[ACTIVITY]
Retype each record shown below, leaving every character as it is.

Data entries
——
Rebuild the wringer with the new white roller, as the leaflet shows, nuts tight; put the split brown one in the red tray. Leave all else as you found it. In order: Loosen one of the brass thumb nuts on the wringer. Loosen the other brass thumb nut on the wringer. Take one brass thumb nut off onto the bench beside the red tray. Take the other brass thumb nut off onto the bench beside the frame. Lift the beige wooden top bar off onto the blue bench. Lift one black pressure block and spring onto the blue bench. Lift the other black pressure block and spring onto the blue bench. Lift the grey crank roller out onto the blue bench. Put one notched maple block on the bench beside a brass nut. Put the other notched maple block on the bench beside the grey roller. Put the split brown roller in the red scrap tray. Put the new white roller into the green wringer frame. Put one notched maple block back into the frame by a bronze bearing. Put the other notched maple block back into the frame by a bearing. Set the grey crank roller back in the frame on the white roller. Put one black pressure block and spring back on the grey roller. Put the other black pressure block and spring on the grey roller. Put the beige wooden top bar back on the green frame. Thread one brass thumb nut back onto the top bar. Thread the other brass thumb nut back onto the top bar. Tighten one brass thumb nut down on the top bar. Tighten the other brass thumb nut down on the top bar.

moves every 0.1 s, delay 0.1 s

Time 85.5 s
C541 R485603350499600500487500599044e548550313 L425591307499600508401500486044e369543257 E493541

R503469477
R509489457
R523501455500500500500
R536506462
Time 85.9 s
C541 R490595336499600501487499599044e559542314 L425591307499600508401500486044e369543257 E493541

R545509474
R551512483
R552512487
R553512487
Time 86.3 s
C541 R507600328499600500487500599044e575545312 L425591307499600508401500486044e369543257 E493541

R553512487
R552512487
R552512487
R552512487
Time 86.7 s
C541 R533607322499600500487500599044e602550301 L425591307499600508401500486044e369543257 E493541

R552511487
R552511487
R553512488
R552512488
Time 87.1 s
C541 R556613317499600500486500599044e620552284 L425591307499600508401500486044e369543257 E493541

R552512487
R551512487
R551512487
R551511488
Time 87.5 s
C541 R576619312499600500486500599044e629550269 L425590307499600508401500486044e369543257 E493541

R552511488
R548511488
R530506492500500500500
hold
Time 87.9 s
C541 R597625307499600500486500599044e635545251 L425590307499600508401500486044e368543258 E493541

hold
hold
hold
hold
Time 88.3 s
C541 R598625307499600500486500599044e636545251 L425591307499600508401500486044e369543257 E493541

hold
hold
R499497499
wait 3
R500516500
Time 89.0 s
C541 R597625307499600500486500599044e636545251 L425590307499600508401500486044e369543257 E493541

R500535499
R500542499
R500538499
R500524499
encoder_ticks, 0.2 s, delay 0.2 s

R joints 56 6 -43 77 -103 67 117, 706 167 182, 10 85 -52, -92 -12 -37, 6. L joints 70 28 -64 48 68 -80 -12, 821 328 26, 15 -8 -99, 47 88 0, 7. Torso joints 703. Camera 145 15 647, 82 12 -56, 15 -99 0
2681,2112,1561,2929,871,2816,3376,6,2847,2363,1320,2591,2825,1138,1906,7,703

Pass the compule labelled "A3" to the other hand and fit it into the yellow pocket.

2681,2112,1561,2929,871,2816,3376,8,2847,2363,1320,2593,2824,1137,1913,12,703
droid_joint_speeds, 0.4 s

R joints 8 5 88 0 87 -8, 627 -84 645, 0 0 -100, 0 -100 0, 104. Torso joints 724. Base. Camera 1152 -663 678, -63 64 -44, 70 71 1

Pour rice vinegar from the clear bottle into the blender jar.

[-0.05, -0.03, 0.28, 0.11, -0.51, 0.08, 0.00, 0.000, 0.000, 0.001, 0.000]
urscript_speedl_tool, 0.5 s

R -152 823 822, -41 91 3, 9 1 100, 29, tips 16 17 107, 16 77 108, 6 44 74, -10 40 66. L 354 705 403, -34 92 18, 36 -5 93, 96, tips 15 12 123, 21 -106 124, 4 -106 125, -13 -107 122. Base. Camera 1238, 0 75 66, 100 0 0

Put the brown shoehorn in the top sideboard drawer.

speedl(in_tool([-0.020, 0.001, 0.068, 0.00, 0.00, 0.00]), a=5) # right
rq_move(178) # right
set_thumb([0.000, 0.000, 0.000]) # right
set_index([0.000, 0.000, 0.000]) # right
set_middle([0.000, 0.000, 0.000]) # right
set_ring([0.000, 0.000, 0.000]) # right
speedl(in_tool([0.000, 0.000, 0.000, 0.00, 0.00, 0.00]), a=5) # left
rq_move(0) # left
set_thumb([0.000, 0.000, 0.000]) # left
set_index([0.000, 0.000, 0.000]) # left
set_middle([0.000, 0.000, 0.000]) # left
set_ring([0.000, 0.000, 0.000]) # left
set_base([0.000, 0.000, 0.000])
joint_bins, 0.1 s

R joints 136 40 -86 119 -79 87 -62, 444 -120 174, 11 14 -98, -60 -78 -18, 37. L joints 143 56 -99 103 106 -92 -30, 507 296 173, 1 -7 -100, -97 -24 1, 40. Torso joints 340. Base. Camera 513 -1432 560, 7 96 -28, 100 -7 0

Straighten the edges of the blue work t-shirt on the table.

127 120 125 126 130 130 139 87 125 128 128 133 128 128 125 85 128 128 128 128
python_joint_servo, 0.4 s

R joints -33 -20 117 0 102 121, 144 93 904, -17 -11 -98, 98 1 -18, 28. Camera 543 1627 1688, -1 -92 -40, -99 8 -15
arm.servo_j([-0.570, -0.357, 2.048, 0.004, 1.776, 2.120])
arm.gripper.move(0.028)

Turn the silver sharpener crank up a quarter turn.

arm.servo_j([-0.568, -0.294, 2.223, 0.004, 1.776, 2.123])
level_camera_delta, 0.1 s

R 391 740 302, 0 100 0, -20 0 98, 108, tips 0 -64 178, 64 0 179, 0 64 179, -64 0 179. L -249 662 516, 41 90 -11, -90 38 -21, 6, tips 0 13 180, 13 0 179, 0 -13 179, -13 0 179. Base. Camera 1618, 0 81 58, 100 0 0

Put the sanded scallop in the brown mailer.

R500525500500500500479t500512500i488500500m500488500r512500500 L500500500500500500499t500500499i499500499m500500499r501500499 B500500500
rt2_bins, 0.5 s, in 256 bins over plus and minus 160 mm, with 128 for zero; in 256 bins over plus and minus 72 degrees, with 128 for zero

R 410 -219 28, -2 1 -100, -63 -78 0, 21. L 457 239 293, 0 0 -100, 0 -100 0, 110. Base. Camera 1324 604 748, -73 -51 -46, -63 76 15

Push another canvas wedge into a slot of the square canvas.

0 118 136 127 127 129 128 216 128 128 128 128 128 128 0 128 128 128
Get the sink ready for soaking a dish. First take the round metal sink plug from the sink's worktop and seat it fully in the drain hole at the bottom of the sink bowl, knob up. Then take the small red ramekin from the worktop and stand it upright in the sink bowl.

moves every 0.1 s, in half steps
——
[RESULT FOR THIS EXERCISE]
Rebuild the wringer with the new white roller, as the leaflet shows, nuts tight; put the split brown one in the red tray. Leave all else as you found it. In order: Loosen one of the brass thumb nuts on the wringer. Loosen the other brass thumb nut on the wringer. Take one brass thumb nut off onto the bench beside the red tray. Take the other brass thumb nut off onto the bench beside the frame. Lift the beige wooden top bar off onto the blue bench. Lift one black pressure block and spring onto the blue bench. Lift the other black pressure block and spring onto the blue bench. Lift the grey crank roller out onto the blue bench. Put one notched maple block on the bench beside a brass nut. Put the other notched maple block on the bench beside the grey roller. Put the split brown roller in the red scrap tray. Put the new white roller into the green wringer frame. Put one notched maple block back into the frame by a bronze bearing. Put the other notched maple block back into the frame by a bearing. Set the grey crank roller back in the frame on the white roller. Put one black pressure block and spring back on the grey roller. Put the other black pressure block and spring on the grey roller. Put the beige wooden top bar back on the green frame. Thread one brass thumb nut back onto the top bar. Thread the other brass thumb nut back onto the top bar. Tighten one brass thumb nut down on the top bar. Tighten the other brass thumb nut down on the top bar.

moves every 0.1 s, delay 0.1 s

Time 85.5 s
C541 R485603350499600500487500599044e548550313 L425591307499600508401500486044e369543257 E493541

R503469477
R509489457
R523501455500500500500
R536506462
Time 85.9 s
C541 R490595336499600501487499599044e559542314 L425591307499600508401500486044e369543257 E493541

R545509474
R551512483
R552512487
R553512487
Time 86.3 s
C541 R507600328499600500487500599044e575545312 L425591307499600508401500486044e369543257 E493541

R553512487
R552512487
R552512487
R552512487
Time 86.7 s
C541 R533607322499600500487500599044e602550301 L425591307499600508401500486044e369543257 E493541

R552511487
R552511487
R553512488
R552512488
Time 87.1 s
C541 R556613317499600500486500599044e620552284 L425591307499600508401500486044e369543257 E493541

R552512487
R551512487
R551512487
R551511488
Time 87.5 s
C541 R576619312499600500486500599044e629550269 L425590307499600508401500486044e369543257 E493541

R552511488
R548511488
R530506492500500500500
hold
Time 87.9 s
C541 R597625307499600500486500599044e635545251 L425590307499600508401500486044e368543258 E493541

hold
hold
hold
hold
Time 88.3 s
C541 R598625307499600500486500599044e636545251 L425591307499600508401500486044e369543257 E493541

hold
hold
R499497499
wait 3
R500516500
Time 89.0 s
C541 R597625307499600500486500599044e636545251 L425590307499600508401500486044e369543257 E493541

R500535499
R500542499
R500538499
R500524499
encoder_ticks, 0.2 s, delay 0.2 s

R joints 56 6 -43 77 -103 67 117, 706 167 182, 10 85 -52, -92 -12 -37, 6. L joints 70 28 -64 48 68 -80 -12, 821 328 26, 15 -8 -99, 47 88 0, 7. Torso joints 703. Camera 145 15 647, 82 12 -56, 15 -99 0
2681,2112,1561,2929,871,2816,3376,6,2847,2363,1320,2591,2825,1138,1906,7,703

Pass the compule labelled "A3" to the other hand and fit it into the yellow pocket.

2681,2112,1561,2929,871,2816,3376,8,2847,2363,1320,2593,2824,1137,1913,12,703
droid_joint_speeds, 0.4 s

R joints 8 5 88 0 87 -8, 627 -84 645, 0 0 -100, 0 -100 0, 104. Torso joints 724. Base. Camera 1152 -663 678, -63 64 -44, 70 71 1

Pour rice vinegar from the clear bottle into the blender jar.

[-0.05, -0.03, 0.28, 0.11, -0.51, 0.08, 0.00, 0.000, 0.000, 0.001, 0.000]
urscript_speedl_tool, 0.5 s

R -152 823 822, -41 91 3, 9 1 100, 29, tips 16 17 107, 16 77 108, 6 44 74, -10 40 66. L 354 705 403, -34 92 18, 36 -5 93, 96, tips 15 12 123, 21 -106 124, 4 -106 125, -13 -107 122. Base. Camera 1238, 0 75 66, 100 0 0

Put the brown shoehorn in the top sideboard drawer.

speedl(in_tool([-0.020, 0.001, 0.068, 0.00, 0.00, 0.00]), a=5) # right
rq_move(178) # right
set_thumb([0.000, 0.000, 0.000]) # right
set_index([0.000, 0.000, 0.000]) # right
set_middle([0.000, 0.000, 0.000]) # right
set_ring([0.000, 0.000, 0.000]) # right
speedl(in_tool([0.000, 0.000, 0.000, 0.00, 0.00, 0.00]), a=5) # left
rq_move(0) # left
set_thumb([0.000, 0.000, 0.000]) # left
set_index([0.000, 0.000, 0.000]) # left
set_middle([0.000, 0.000, 0.000]) # left
set_ring([0.000, 0.000, 0.000]) # left
set_base([0.000, 0.000, 0.000])
joint_bins, 0.1 s

R joints 136 40 -86 119 -79 87 -62, 444 -120 174, 11 14 -98, -60 -78 -18, 37. L joints 143 56 -99 103 106 -92 -30, 507 296 173, 1 -7 -100, -97 -24 1, 40. Torso joints 340. Base. Camera 513 -1432 560, 7 96 -28, 100 -7 0

Straighten the edges of the blue work t-shirt on the table.

127 120 125 126 130 130 139 87 125 128 128 133 128 128 125 85 128 128 128 128
python_joint_servo, 0.4 s

R joints -33 -20 117 0 102 121, 144 93 904, -17 -11 -98, 98 1 -18, 28. Camera 543 1627 1688, -1 -92 -40, -99 8 -15
arm.servo_j([-0.570, -0.357, 2.048, 0.004, 1.776, 2.120])
arm.gripper.move(0.028)

Turn the silver sharpener crank up a quarter turn.

arm.servo_j([-0.568, -0.294, 2.223, 0.004, 1.776, 2.123])
level_camera_delta, 0.1 s

R 391 740 302, 0 100 0, -20 0 98, 108, tips 0 -64 178, 64 0 179, 0 64 179, -64 0 179. L -249 662 516, 41 90 -11, -90 38 -21, 6, tips 0 13 180, 13 0 179, 0 -13 179, -13 0 179. Base. Camera 1618, 0 81 58, 100 0 0

Put the sanded scallop in the brown mailer.

R500525500500500500479t500512500i488500500m500488500r512500500 L500500500500500500499t500500499i499500499m500500499r501500499 B500500500
rt2_bins, 0.5 s, in 256 bins over plus and minus 160 mm, with 128 for zero; in 256 bins over plus and minus 72 degrees, with 128 for zero

R 410 -219 28, -2 1 -100, -63 -78 0, 21. L 457 239 293, 0 0 -100, 0 -100 0, 110. Base. Camera 1324 604 748, -73 -51 -46, -63 76 15

Push another canvas wedge into a slot of the square canvas.

0 118 136 127 127 129 128 216 128 128 128 128 128 128 0 128 128 128
Get the sink ready for soaking a dish. First take the round metal sink plug from the sink's worktop and seat it fully in the drain hole at the bottom of the sink bowl, knob up. Then take the small red ramekin from the worktop and stand it upright in the sink bowl.

moves every 0.1 s, in half steps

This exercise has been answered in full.